Cristina Figueiredo, editora de política
da SIC | Expresso (curto)
Marcelo Rebelo de Sousa não tem
tido agenda pública nos últimos dias; talvez tenha tirado uns dias de férias (em Monte Gordo, segundo
atestam diversas testemunhas e abundantes selfies nas redes sociais).
Mas estar de férias, no caso do Presidente da República, não significa deixar
de trabalhar (“estar adormecido não é o mesmo que estar a dormir”, como diria
Camilo José Cela): desde domingo, enviou felicitações à seleção feminina de
futebol e palavras de solidariedade aos seus homólogos da Grécia e de Itália,
evocou um escritor falecido, promulgou uma lei do Parlamento e três decretos do
Governo e… largou uma mini-bomba sobre a pacatez estival de um país à beira da
Jornada Mundial da Juventude (cinco dias em que “nothing else matters”) ao vetar
o diploma do Governo sobre a progressão na carreira dos educadores de infância
e dos professores dos ensinos básico e secundário.
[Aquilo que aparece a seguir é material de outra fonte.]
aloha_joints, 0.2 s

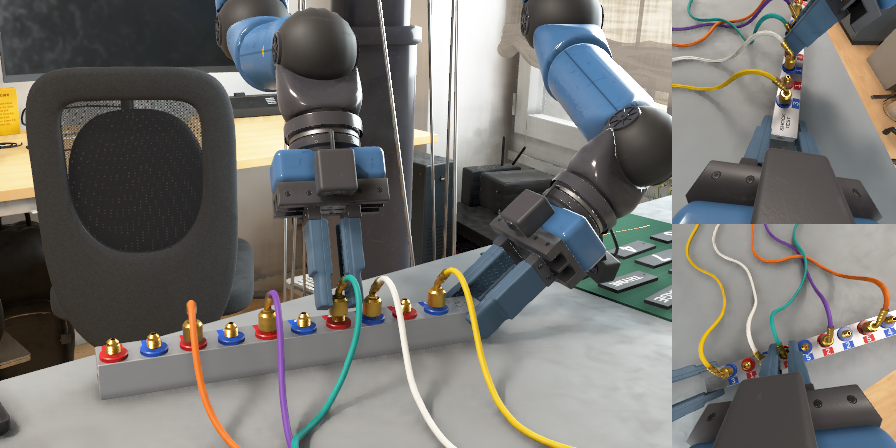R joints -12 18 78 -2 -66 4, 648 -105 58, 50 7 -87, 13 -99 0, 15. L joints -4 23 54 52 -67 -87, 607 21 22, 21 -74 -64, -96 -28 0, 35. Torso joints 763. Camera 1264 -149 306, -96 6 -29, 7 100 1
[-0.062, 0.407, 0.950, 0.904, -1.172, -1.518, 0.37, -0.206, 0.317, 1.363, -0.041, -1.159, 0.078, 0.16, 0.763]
Afirma Marcelo que o texto
até tem “aspetos positivos – alguns dos quais resultantes de aceitação de
sugestões da Presidência da República”, mas o que ele não compreende é que o
articulado feche definitivamente a porta à possibilidade de recuperação dos 6
anos, 6 meses e 23 dias de tempo de serviço congelados desde os anos da troika,
ainda para mais criando uma disparidade de tratamento entre os professores do
continente e os das ilhas (onde os Governos Regionais já acordaram em lhes
devolver, progressivamente, a integralidade do tempo de serviço).
“Os professores, tal como os
profissionais de saúde, têm e merecem ter uma importância essencial na nossa
sociedade e em todas as sociedades que apostam na educação, no conhecimento, no
futuro”, argumenta o Presidente, para quem “não foi por acaso que países
exemplos de liderança na educação o foram”: “Escolheram os melhores e
pagaram-lhes aquilo que não pagavam a tantos outros e respeitáveis
trabalhadores do setor público, mesmo de carreiras especiais”. Marcelo insiste
(e com a insistência segue um recado clarinho para o reputado taticista
político que é António Costa): “Apostar na educação é mais do que pensar
no curto prazo, ou em pessoas, situações, instituições, do passado próximo ou
do presente, ou calcular dividendos políticos”. E mais uma vez, não
vá dar-se o caso de os destinatários não terem percebido cabalmente a
mensagem: “Não há nem pode haver comparação entre o estatuto dos
professores, tal como o dos profissionais de saúde, e o de outras carreiras,
mesmo especiais. Governar é escolher prioridades. E saúde e educação são e
deveriam ser prioridades se quisermos ir muito mais longe como sociedade
desenvolvida e justa”.
Da esquerda à direita, a oposição foi unânime em saudar o veto presidencial,
que entende como uma maneira de o Governo (a começar no primeiro-ministro que,
no já longínquo ano de 2019, chegou a ameaçar demitir-se caso a Assembleia da
República aprovasse, como quase aconteceu, o descongelamento total do tempo de
serviço suspenso desde os anos da troika) ter mesmo de voltar atrás e devolver
aos professores a esperança que este diploma, tal como está, lhes tira. Costa,
ao que o Expresso apurou, foi avisado pelo próprio Presidente do
veto quando estava a embarcar, em Timor, de regresso a Lisboa. Até esta hora
não se lhe conhece - nem a ele, nem ao Governo, nem ao PS - qual foi a reação.
Mas é factual que está perante um dilema: ou dá o braço a torcer ou prolonga a luta com os
professores (que marcou, de maneira indelével, o último ano letivo). E, já
agora, é bom que estenda o raciocínio às negociações com os médicos (que
terminam hoje mesmo uma greve de três dias mas que ameaçam voltar à luta na
próxima semana). Marcelo já deixou claro: professores e médicos não são, nem
devem ser olhados como, funcionários públicos iguais aos outros.